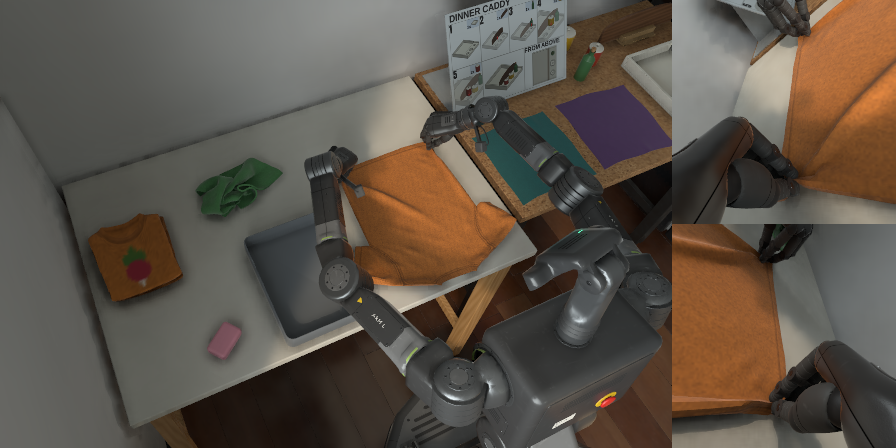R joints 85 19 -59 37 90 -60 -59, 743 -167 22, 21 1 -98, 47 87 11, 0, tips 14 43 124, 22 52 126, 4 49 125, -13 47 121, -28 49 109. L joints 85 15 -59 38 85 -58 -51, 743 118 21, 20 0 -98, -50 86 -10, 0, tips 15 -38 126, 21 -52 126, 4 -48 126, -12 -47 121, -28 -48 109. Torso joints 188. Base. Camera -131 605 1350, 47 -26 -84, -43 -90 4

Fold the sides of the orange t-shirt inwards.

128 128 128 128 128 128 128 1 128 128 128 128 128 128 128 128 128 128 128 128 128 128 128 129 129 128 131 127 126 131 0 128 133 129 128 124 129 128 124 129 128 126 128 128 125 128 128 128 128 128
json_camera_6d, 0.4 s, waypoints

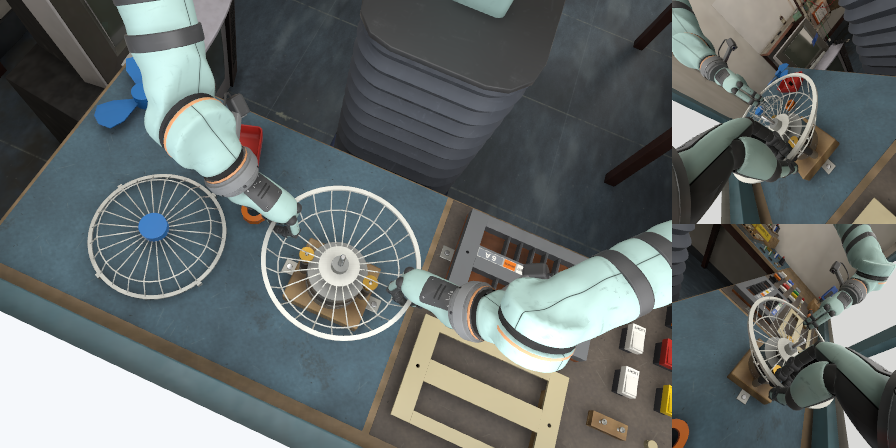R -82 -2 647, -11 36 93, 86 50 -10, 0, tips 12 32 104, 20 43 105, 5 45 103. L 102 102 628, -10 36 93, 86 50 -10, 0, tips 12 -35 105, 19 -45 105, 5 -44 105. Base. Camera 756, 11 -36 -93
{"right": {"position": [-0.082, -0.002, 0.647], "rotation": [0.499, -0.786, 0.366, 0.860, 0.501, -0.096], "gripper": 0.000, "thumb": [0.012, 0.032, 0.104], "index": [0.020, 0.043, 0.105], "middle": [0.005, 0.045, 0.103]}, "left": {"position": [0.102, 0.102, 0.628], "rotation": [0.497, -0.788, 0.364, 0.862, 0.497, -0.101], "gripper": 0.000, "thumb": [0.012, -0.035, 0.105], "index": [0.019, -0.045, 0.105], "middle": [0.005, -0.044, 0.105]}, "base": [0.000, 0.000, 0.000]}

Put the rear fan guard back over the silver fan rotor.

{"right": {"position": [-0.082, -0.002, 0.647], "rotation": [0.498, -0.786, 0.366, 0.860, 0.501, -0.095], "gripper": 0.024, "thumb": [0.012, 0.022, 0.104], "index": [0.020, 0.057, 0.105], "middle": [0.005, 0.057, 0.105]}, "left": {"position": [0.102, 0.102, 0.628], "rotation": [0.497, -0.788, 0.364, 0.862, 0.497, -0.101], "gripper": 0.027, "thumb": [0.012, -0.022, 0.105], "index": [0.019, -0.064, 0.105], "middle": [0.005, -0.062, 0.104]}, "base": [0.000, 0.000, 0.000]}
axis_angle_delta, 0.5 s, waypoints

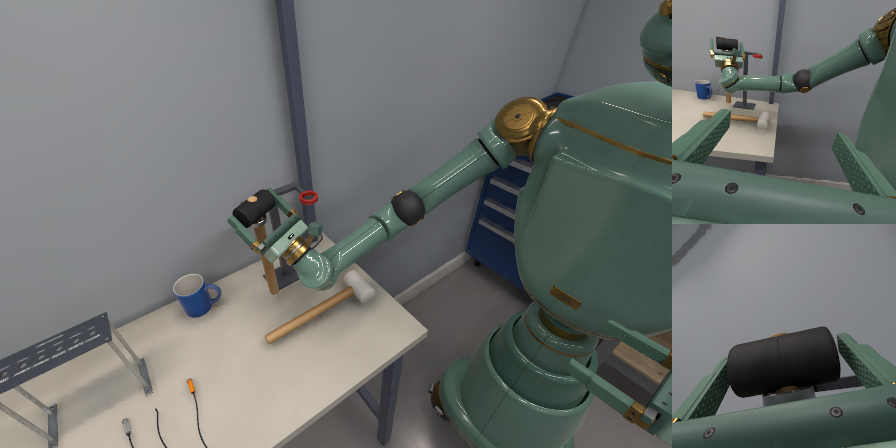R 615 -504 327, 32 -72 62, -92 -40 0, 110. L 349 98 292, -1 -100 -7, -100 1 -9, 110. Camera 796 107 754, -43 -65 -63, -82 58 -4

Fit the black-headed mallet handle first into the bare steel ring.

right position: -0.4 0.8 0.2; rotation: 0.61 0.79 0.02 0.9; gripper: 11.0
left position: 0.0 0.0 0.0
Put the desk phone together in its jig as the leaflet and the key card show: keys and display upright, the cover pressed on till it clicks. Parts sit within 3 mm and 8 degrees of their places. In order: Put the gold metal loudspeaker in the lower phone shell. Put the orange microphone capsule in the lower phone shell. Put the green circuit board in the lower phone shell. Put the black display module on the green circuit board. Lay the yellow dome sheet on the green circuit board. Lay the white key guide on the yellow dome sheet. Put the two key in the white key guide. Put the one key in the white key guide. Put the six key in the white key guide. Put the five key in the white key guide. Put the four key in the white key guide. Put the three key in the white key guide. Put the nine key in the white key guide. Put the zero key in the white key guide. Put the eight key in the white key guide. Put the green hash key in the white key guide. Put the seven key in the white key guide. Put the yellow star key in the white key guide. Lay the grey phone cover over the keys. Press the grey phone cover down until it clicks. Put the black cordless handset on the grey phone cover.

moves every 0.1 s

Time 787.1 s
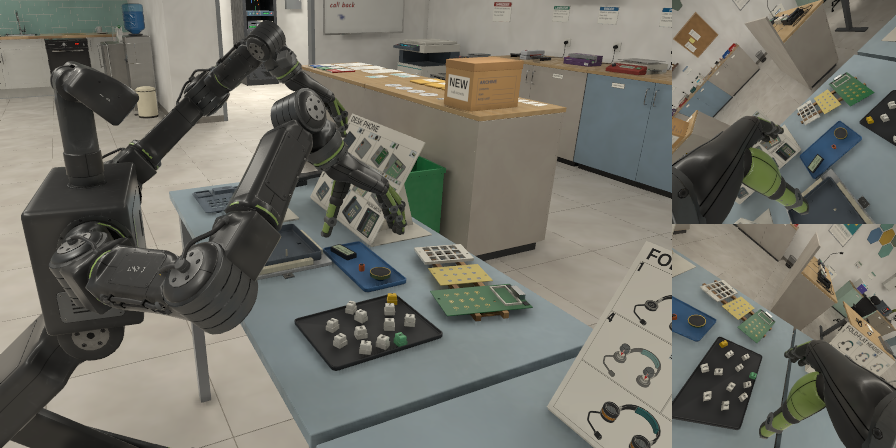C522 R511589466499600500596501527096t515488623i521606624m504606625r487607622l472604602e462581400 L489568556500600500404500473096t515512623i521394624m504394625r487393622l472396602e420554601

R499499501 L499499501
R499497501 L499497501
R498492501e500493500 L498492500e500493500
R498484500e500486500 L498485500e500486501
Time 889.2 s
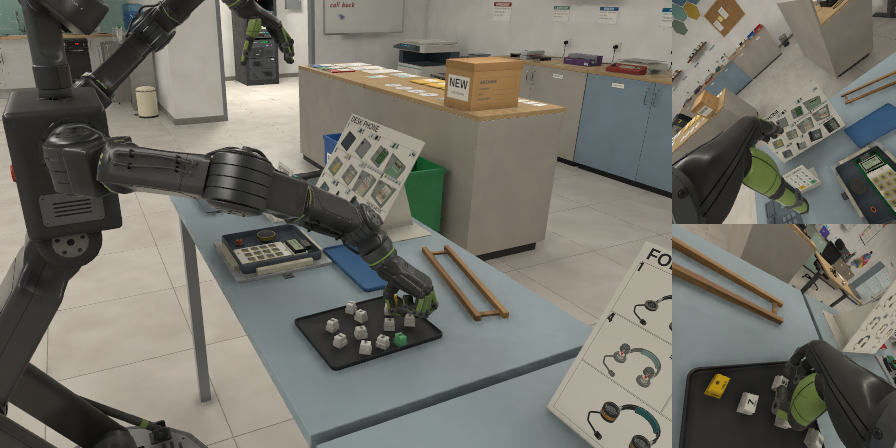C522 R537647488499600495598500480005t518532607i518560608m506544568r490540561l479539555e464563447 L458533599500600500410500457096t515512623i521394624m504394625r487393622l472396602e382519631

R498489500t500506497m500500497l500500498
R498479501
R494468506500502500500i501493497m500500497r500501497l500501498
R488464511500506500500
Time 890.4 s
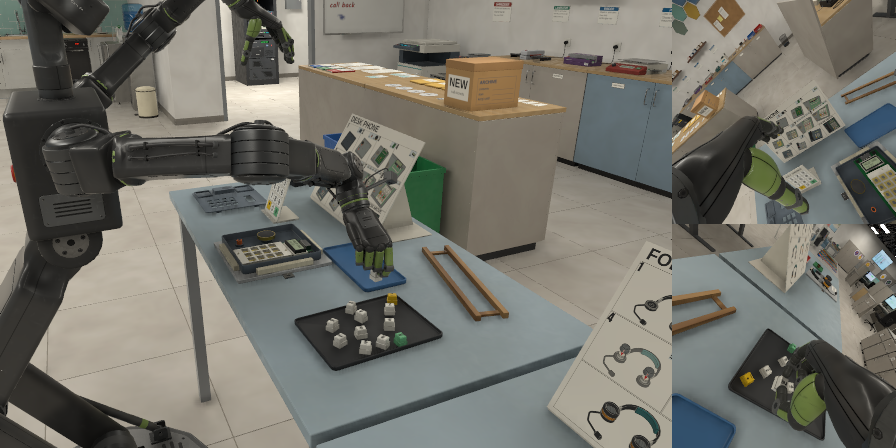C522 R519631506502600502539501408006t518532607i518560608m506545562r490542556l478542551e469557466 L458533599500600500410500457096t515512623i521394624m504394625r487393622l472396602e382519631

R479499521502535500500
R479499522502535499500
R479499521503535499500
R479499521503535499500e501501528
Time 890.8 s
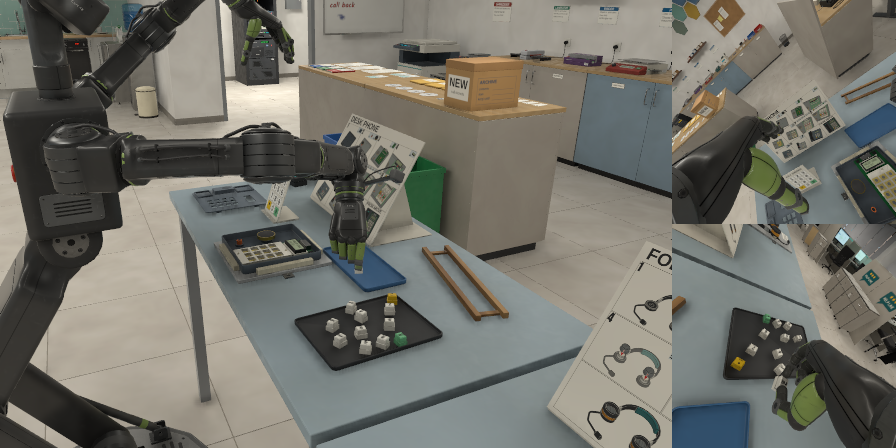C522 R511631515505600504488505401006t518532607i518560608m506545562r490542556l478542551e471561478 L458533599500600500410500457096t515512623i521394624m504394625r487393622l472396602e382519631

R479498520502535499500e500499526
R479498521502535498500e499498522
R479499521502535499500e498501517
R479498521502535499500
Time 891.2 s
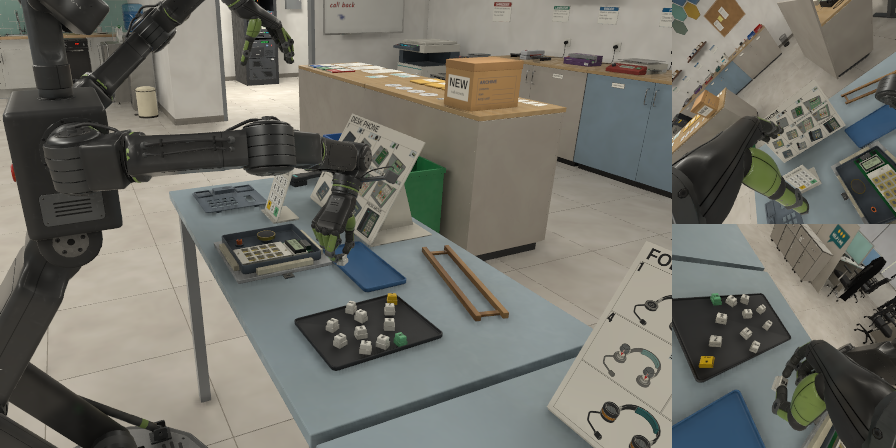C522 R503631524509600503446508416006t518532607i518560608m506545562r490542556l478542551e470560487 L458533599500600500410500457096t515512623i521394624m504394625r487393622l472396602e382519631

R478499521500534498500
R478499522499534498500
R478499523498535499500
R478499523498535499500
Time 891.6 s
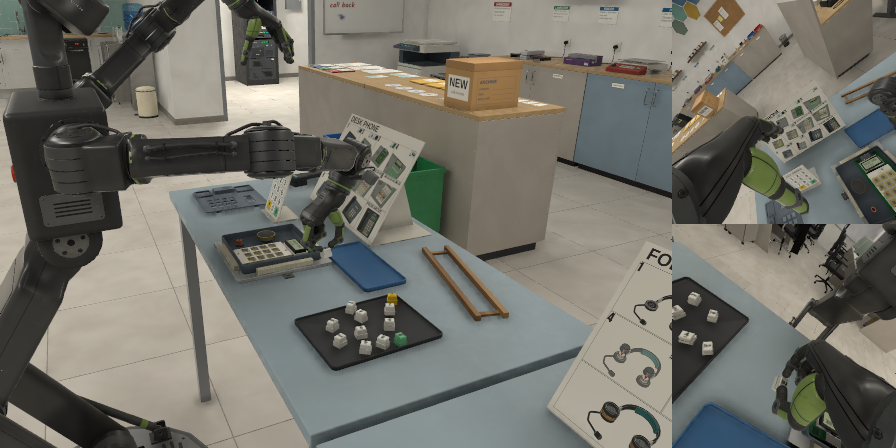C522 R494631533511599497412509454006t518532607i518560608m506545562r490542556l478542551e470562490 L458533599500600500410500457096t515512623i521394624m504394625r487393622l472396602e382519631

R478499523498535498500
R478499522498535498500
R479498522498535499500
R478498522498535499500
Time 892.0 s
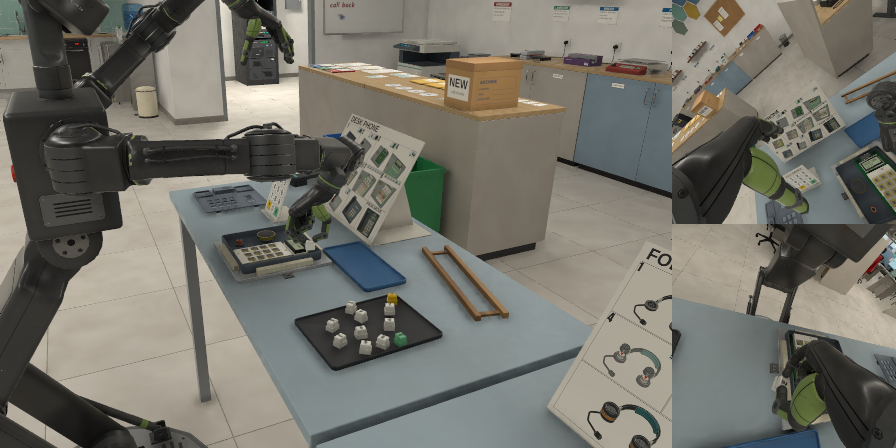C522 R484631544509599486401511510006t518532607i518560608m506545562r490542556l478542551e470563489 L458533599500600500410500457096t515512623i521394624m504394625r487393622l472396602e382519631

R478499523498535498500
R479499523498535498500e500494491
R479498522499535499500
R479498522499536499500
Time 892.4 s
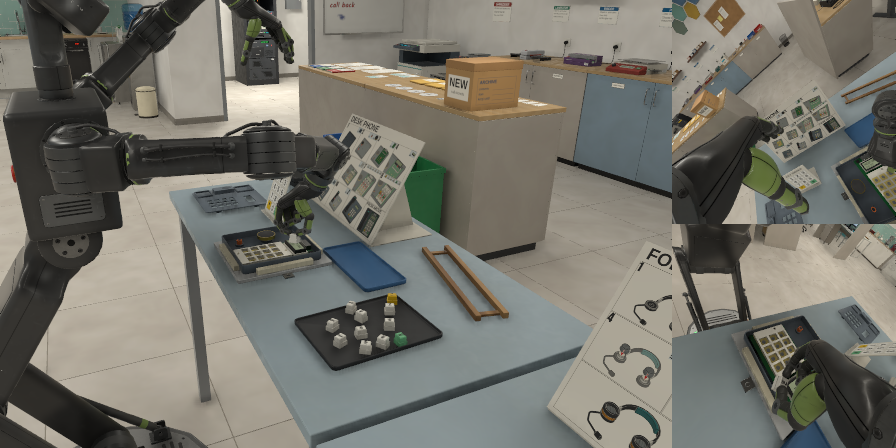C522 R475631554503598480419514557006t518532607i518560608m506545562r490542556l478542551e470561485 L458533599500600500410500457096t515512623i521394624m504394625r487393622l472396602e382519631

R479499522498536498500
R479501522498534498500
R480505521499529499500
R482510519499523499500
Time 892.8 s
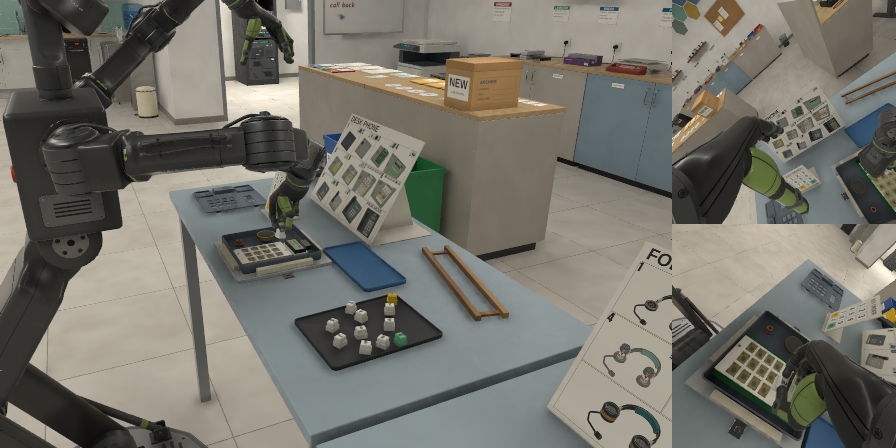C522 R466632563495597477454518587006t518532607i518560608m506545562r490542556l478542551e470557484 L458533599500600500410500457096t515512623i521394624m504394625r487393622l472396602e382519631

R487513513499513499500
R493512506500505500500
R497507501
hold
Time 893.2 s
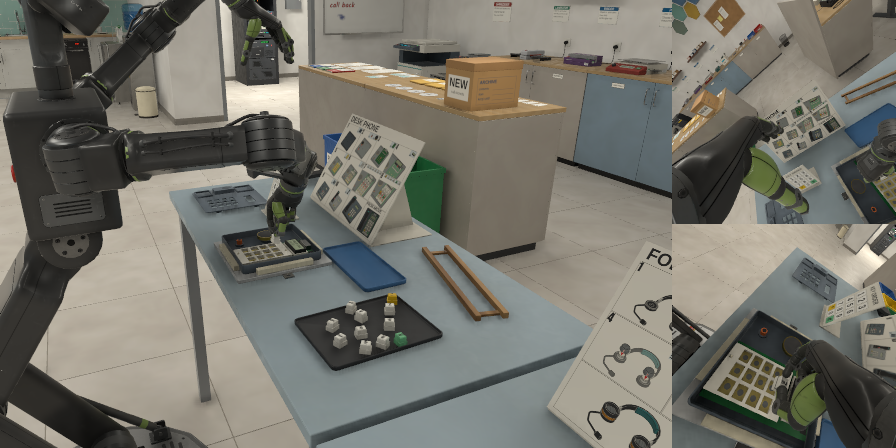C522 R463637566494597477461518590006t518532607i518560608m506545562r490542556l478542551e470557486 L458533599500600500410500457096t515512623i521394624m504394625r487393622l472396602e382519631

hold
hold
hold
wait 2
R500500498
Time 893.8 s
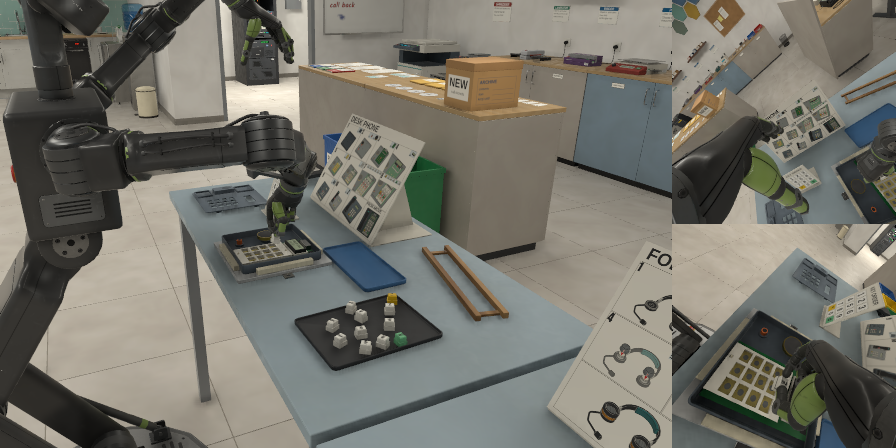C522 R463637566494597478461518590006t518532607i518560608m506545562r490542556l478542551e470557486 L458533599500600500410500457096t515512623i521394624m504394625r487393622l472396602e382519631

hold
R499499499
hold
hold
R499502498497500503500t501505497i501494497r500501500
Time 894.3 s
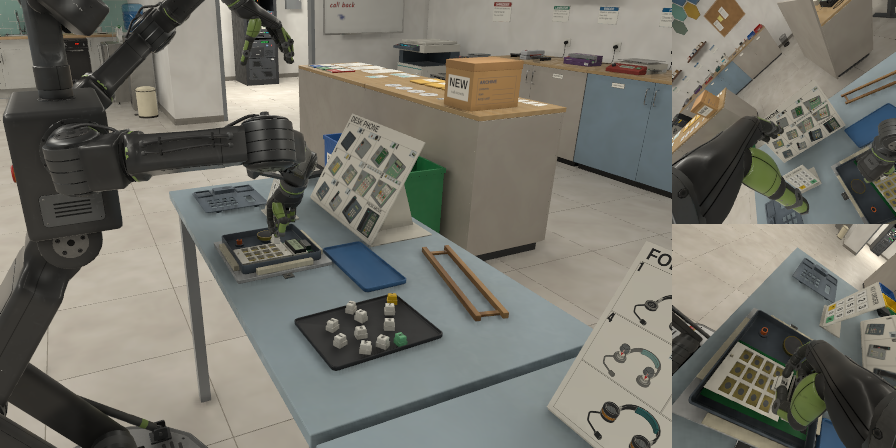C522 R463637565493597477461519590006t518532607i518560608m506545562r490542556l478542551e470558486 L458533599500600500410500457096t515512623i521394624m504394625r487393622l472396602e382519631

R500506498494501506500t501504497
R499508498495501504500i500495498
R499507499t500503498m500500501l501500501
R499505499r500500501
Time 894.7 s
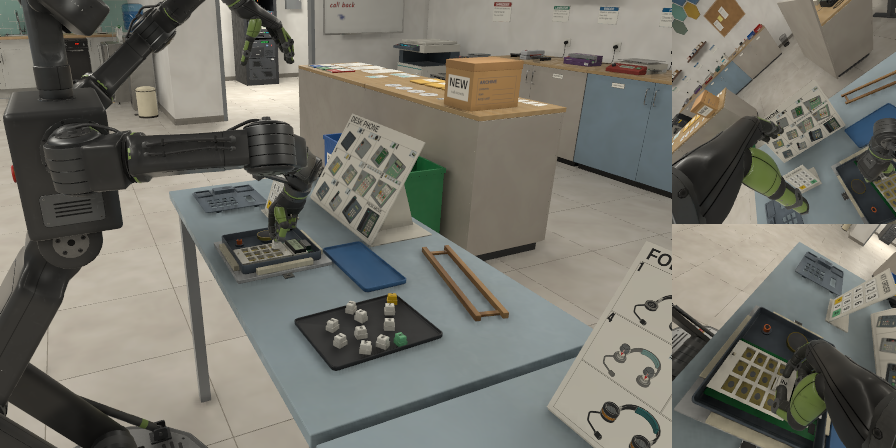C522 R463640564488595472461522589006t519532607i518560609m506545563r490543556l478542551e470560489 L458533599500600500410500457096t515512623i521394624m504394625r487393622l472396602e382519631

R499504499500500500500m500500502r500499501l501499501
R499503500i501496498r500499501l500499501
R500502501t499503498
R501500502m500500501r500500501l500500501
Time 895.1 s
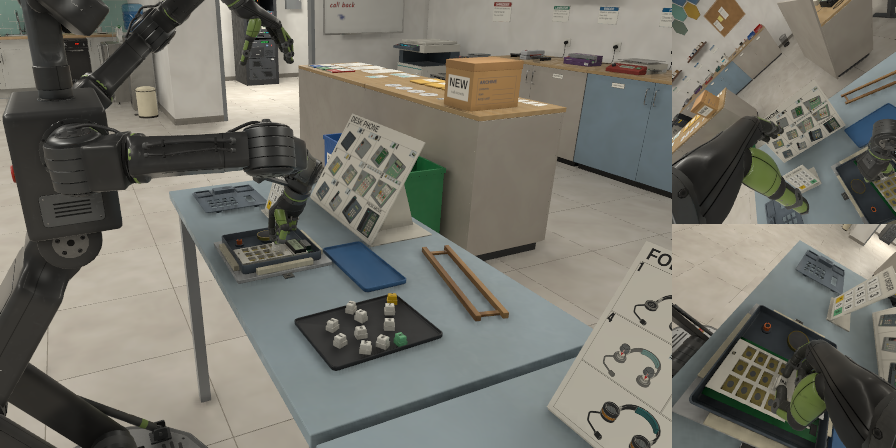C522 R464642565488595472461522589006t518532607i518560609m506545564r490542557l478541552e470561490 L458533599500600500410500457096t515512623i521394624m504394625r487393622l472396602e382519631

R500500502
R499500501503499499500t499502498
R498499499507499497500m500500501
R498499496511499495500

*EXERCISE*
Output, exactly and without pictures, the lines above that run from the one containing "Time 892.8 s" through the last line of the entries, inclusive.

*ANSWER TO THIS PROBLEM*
Time 892.8 s
C522 R466632563495597477454518587006t518532607i518560608m506545562r490542556l478542551e470557484 L458533599500600500410500457096t515512623i521394624m504394625r487393622l472396602e382519631

R487513513499513499500
R493512506500505500500
R497507501
hold
Time 893.2 s
C522 R463637566494597477461518590006t518532607i518560608m506545562r490542556l478542551e470557486 L458533599500600500410500457096t515512623i521394624m504394625r487393622l472396602e382519631

hold
hold
hold
wait 2
R500500498
Time 893.8 s
C522 R463637566494597478461518590006t518532607i518560608m506545562r490542556l478542551e470557486 L458533599500600500410500457096t515512623i521394624m504394625r487393622l472396602e382519631

hold
R499499499
hold
hold
R499502498497500503500t501505497i501494497r500501500
Time 894.3 s
C522 R463637565493597477461519590006t518532607i518560608m506545562r490542556l478542551e470558486 L458533599500600500410500457096t515512623i521394624m504394625r487393622l472396602e382519631

R500506498494501506500t501504497
R499508498495501504500i500495498
R499507499t500503498m500500501l501500501
R499505499r500500501
Time 894.7 s
C522 R463640564488595472461522589006t519532607i518560609m506545563r490543556l478542551e470560489 L458533599500600500410500457096t515512623i521394624m504394625r487393622l472396602e382519631

R499504499500500500500m500500502r500499501l501499501
R499503500i501496498r500499501l500499501
R500502501t499503498
R501500502m500500501r500500501l500500501
Time 895.1 s
C522 R464642565488595472461522589006t518532607i518560609m506545564r490542557l478541552e470561490 L458533599500600500410500457096t515512623i521394624m504394625r487393622l472396602e382519631

R500500502
R499500501503499499500t499502498
R498499499507499497500m500500501
R498499496511499495500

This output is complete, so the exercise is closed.